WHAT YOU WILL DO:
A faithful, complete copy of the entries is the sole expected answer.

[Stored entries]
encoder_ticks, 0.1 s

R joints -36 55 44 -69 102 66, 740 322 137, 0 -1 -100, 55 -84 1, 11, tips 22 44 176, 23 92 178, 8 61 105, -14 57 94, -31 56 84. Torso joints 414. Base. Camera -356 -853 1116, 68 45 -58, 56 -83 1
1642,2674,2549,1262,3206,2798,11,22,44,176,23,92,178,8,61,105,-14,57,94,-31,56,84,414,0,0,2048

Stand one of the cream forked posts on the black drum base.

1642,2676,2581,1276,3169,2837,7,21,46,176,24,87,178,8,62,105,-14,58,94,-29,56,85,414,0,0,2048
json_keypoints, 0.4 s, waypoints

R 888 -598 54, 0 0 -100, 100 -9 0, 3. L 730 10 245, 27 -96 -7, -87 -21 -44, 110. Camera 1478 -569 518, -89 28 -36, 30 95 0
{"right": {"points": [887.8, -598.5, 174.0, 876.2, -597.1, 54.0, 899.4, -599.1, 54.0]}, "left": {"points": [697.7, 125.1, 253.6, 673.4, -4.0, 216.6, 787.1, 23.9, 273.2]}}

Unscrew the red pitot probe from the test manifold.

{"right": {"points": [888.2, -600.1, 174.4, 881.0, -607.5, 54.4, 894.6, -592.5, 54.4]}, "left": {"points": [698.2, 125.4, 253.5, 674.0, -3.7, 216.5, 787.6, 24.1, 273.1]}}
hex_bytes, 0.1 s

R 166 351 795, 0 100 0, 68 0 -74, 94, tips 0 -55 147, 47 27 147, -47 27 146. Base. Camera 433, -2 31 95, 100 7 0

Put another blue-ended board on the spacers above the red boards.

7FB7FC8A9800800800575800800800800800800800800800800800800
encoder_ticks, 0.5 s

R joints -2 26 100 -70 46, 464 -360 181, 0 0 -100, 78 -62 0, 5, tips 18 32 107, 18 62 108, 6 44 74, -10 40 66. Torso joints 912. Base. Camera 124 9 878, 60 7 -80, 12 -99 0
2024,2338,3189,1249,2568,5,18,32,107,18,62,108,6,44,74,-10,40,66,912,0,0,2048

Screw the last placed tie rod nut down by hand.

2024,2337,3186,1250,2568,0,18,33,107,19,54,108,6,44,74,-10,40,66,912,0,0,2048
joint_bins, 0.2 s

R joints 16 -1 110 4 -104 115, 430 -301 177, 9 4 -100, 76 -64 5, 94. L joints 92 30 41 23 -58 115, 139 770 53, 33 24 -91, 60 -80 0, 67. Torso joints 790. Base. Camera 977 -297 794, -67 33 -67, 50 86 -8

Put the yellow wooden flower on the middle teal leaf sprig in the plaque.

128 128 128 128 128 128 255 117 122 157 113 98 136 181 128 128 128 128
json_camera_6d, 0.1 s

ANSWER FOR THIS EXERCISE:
encoder_ticks, 0.1 s

R joints -36 55 44 -69 102 66, 740 322 137, 0 -1 -100, 55 -84 1, 11, tips 22 44 176, 23 92 178, 8 61 105, -14 57 94, -31 56 84. Torso joints 414. Base. Camera -356 -853 1116, 68 45 -58, 56 -83 1
1642,2674,2549,1262,3206,2798,11,22,44,176,23,92,178,8,61,105,-14,57,94,-31,56,84,414,0,0,2048

Stand one of the cream forked posts on the black drum base.

1642,2676,2581,1276,3169,2837,7,21,46,176,24,87,178,8,62,105,-14,58,94,-29,56,85,414,0,0,2048
json_keypoints, 0.4 s, waypoints

R 888 -598 54, 0 0 -100, 100 -9 0, 3. L 730 10 245, 27 -96 -7, -87 -21 -44, 110. Camera 1478 -569 518, -89 28 -36, 30 95 0
{"right": {"points": [887.8, -598.5, 174.0, 876.2, -597.1, 54.0, 899.4, -599.1, 54.0]}, "left": {"points": [697.7, 125.1, 253.6, 673.4, -4.0, 216.6, 787.1, 23.9, 273.2]}}

Unscrew the red pitot probe from the test manifold.

{"right": {"points": [888.2, -600.1, 174.4, 881.0, -607.5, 54.4, 894.6, -592.5, 54.4]}, "left": {"points": [698.2, 125.4, 253.5, 674.0, -3.7, 216.5, 787.6, 24.1, 273.1]}}
hex_bytes, 0.1 s

R 166 351 795, 0 100 0, 68 0 -74, 94, tips 0 -55 147, 47 27 147, -47 27 146. Base. Camera 433, -2 31 95, 100 7 0

Put another blue-ended board on the spacers above the red boards.

7FB7FC8A9800800800575800800800800800800800800800800800800
encoder_ticks, 0.5 s

R joints -2 26 100 -70 46, 464 -360 181, 0 0 -100, 78 -62 0, 5, tips 18 32 107, 18 62 108, 6 44 74, -10 40 66. Torso joints 912. Base. Camera 124 9 878, 60 7 -80, 12 -99 0
2024,2338,3189,1249,2568,5,18,32,107,18,62,108,6,44,74,-10,40,66,912,0,0,2048

Screw the last placed tie rod nut down by hand.

2024,2337,3186,1250,2568,0,18,33,107,19,54,108,6,44,74,-10,40,66,912,0,0,2048
joint_bins, 0.2 s

R joints 16 -1 110 4 -104 115, 430 -301 177, 9 4 -100, 76 -64 5, 94. L joints 92 30 41 23 -58 115, 139 770 53, 33 24 -91, 60 -80 0, 67. Torso joints 790. Base. Camera 977 -297 794, -67 33 -67, 50 86 -8

Put the yellow wooden flower on the middle teal leaf sprig in the plaque.

128 128 128 128 128 128 255 117 122 157 113 98 136 181 128 128 128 128
json_camera_6d, 0.1 s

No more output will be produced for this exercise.